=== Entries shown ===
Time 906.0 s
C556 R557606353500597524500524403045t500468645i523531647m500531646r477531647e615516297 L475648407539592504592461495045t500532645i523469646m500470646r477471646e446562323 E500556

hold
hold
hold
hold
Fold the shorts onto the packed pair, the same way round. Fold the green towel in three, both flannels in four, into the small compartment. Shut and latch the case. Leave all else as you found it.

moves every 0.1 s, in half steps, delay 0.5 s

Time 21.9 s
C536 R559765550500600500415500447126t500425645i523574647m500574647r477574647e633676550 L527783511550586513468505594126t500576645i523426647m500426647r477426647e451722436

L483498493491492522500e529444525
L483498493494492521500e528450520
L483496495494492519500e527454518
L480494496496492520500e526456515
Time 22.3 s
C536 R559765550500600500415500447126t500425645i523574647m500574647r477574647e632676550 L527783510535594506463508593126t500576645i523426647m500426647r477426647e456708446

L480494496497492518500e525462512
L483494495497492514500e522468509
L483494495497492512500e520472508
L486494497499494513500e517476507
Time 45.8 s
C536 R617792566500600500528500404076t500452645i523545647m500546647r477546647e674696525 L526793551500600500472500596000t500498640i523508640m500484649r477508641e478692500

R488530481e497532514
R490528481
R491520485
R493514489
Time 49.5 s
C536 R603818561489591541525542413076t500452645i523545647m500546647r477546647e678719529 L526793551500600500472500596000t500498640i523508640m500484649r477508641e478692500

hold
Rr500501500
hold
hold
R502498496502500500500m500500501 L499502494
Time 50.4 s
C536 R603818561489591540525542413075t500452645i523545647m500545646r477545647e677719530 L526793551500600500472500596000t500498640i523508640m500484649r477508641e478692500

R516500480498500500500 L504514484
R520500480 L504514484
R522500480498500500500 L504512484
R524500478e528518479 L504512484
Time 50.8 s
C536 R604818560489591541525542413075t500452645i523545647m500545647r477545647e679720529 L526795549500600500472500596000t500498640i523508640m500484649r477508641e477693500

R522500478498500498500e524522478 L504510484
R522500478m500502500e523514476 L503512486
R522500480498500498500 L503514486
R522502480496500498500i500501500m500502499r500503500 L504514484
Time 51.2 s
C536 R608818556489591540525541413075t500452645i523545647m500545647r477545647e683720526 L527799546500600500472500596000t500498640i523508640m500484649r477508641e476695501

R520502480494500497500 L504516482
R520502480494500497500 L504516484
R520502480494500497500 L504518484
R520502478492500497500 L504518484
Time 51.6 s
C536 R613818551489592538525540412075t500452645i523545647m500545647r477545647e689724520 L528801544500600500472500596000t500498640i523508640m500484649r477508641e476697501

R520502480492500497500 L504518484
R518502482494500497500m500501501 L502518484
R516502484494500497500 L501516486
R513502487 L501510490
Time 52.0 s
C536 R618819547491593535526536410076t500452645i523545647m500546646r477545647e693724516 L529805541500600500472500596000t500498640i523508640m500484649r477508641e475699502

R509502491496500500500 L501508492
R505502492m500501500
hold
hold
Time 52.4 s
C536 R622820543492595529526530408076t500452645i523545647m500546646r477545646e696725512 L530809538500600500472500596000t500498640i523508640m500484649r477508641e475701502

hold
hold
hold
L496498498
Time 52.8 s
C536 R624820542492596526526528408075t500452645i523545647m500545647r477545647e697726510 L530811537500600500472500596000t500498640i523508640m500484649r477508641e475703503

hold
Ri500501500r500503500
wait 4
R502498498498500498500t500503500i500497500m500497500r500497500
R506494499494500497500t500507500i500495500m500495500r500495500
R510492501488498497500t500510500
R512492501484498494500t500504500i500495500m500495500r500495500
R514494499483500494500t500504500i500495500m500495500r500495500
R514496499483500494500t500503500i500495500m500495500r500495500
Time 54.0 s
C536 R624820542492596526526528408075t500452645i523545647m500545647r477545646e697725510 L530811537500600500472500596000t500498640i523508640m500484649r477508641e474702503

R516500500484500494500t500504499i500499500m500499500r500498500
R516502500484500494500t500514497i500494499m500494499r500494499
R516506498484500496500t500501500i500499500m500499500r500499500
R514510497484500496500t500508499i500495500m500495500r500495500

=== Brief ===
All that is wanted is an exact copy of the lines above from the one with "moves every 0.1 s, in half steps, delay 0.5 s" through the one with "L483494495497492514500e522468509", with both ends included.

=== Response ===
moves every 0.1 s, in half steps, delay 0.5 s

Time 21.9 s
C536 R559765550500600500415500447126t500425645i523574647m500574647r477574647e633676550 L527783511550586513468505594126t500576645i523426647m500426647r477426647e451722436

L483498493491492522500e529444525
L483498493494492521500e528450520
L483496495494492519500e527454518
L480494496496492520500e526456515
Time 22.3 s
C536 R559765550500600500415500447126t500425645i523574647m500574647r477574647e632676550 L527783510535594506463508593126t500576645i523426647m500426647r477426647e456708446

L480494496497492518500e525462512
L483494495497492514500e522468509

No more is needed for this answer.